Screenshot. Under the heading 'Choose how to sign in' is a list of options - 'Staff', 'ADFS connection name', 'OpenAthens LA' and 'OpenAthens'.

Multi-valued attributes

With multi-valued attributes, such as the memberOf field in ADFS, the interface is unable to display all values and will display only one. However, all values are read and cached, so are available for functions like permission set rules and attribute release.

Other tabs

Certificates

In the Certificates tab, you can add a second certificate. Use this feature if you need to change a server certificate at your end and want to minimise downtime for users.

Advanced

In the Advanced tab, you can make several changes that are rarely necessary:

  • Switch between SAML versions, should you have a source that can only handle the older SAML 1 profile

  • Switch the profile from Redirect to Post if your source insists on it

  • Enable signing of authentication requests (SHA-1 or SHA-256) if your source requires it 

  • Enable the SAML forceAuthn option (forces your local source to re-authenticate any time the user is sent there - e.g. where users can have multiple affiliations within a consortium and your SAML source's session management makes it difficult for them to change).
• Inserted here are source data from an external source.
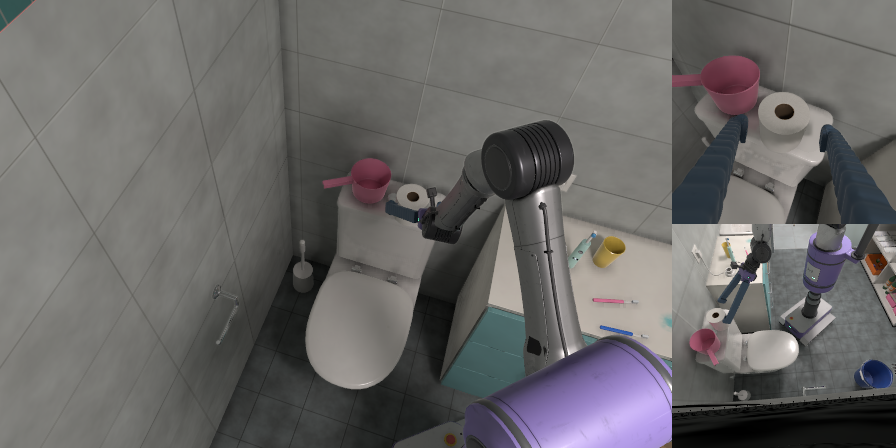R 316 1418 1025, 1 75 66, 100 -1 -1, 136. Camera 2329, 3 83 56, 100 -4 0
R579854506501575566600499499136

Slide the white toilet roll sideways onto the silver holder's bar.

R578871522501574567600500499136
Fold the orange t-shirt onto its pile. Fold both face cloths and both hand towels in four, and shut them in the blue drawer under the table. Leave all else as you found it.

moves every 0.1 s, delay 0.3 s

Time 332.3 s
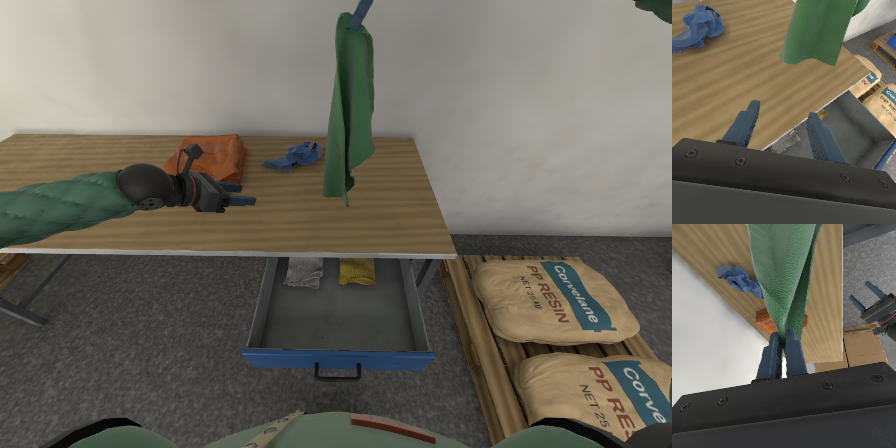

Anything to watch out for?

The minimum supported TLS version is 1.2.

If you use the Refresh button in the Details tab to refresh the metadata URL, the connection settings will update with values from the metadata including endpoints and certificates. Refreshing won't change the name or any options in the other tabs.

Pseudonymous?

Pseudonymous identifiers are recommended for the unique user attribute to avoid potential problems with data protection legislation, since that identifier will live on for a time in the audit trail after other mapped attributes are cleared.